How many tokens are in a string

Parameters:: text – tokenizable text
Returns:: amount

load_state_from_disk(filename)¶

restore_ctx_from_disk(path)¶

save_ctx_to_disk(prompt, path)¶

save_state_to_disk(filename)¶

setup_backend()¶

tokenize(text)¶

Text to token as vector representation

Parameters:: text –
Returns:: List of tokens as ints

tokenize_as_str(text)¶

Text to token as vector representation but each token is converted to string

Parameters:: text –
Returns:: List of tokens as strings

Installing hardware acceleration¶

CPU always works but is not goal oriented for models > 13B params. There are speed-ups available for cpu only via providing better BLAS libraries. Look at llama-cpp-python for more info.

GPU-Standard¶

Install Cuda. Download a fitting precompiled wheel from here and install it. When supplying the n_layers parameter your GPU should automatically be utilized

GPU-Advanced¶

Recommend experience with building

You need CUDA and cpp build tools.

Build original library. It’s not strictly necessary. But gives access to the endless scripts and other stuff. Also the only way to train LoRA from quantized model is from this fork https://github.com/xaedes/llama.cpp/tree/finetune-lora (as of now)

And makes debugging the next step easier should it fail

Follow this

When finished supplying the n_layers parameter should now utilize your GPU.

How to use without GPU¶

Due to the nature of the task you will come only this far with CPU-only. You can use a backend like exllama that has more aggressive optimizations, use lower bit quantizations and so on.
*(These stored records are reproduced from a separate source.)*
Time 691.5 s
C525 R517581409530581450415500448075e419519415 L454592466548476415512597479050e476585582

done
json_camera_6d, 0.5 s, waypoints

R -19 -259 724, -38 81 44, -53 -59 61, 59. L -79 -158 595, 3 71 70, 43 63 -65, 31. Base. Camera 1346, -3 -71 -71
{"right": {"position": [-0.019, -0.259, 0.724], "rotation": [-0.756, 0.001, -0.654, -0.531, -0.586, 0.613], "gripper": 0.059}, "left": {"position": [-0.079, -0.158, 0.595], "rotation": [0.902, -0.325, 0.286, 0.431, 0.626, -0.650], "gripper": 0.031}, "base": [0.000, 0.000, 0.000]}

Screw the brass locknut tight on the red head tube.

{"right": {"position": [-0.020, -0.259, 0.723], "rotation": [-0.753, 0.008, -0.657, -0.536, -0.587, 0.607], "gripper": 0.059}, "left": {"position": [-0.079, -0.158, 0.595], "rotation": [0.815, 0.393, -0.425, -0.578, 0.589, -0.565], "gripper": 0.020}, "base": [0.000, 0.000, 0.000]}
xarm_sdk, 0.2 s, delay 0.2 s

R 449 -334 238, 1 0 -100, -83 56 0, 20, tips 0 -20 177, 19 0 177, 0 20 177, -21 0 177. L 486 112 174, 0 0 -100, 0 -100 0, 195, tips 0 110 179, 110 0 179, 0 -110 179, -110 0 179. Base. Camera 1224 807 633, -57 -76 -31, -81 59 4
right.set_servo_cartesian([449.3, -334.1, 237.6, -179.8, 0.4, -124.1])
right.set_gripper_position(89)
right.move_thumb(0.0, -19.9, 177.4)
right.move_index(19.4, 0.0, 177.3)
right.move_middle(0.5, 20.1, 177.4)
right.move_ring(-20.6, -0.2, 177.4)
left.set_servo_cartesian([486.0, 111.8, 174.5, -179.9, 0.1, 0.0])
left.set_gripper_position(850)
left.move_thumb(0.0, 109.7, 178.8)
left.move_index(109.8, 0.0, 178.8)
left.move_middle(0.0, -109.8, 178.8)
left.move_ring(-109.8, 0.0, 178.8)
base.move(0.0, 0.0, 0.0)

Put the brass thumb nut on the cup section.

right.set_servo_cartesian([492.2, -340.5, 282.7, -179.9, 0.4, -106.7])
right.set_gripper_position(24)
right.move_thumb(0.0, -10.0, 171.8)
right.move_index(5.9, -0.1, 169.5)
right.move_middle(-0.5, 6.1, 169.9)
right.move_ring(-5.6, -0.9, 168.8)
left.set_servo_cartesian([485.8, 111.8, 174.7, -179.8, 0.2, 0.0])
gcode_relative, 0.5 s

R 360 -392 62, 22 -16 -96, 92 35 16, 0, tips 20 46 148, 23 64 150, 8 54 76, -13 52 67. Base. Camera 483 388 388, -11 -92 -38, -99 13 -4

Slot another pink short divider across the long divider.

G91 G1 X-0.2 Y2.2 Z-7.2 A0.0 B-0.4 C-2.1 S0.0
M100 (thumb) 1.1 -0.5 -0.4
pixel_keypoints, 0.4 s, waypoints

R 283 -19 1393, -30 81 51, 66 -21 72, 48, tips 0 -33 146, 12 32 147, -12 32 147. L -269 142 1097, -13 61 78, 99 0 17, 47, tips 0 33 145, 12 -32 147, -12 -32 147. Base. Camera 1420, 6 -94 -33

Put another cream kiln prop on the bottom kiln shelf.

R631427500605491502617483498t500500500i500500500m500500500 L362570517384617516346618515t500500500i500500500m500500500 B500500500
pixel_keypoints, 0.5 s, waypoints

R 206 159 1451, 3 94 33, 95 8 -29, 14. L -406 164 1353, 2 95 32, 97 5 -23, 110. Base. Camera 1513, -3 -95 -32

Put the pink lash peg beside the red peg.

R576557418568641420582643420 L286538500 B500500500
Be aware though: A lot of the more effective optimizations cause quality degradation in various degrees.

Just inference¶

If you don’t want to code but just infer you could use third party providers like e.g. Aleph-Alpha. As they usually offer their own playground the usefulness of this framework is quite limited. But I am glad to be of help anyway.

Coding+Inference¶

Google colab is a good start. GPU availability may be limited. Also you can only have one notebook so larger projects are difficult.
Kaggle offers free GPU accelerated notebooks
There is a lot more

Not-so-secret dev tip¶

Saturncloud

A lot of this and other RIXA stuff was developed there. Incredibly helpful for background tasks. You get 150 free compute hours/month. There are no problems with GPU availability. But most importantly it allows for full project structures and temporary deployments into the web.

CUDA is preinstalled (11.7) so you can use the preinstalled binaries with an identifier like this cu117-cp39-cp39-linux_x86_64

The free version ‘only’ contains 16 GB VRAM + 16 GB RAM so ~6B quantized 30B models is the absolute maximum you can get out.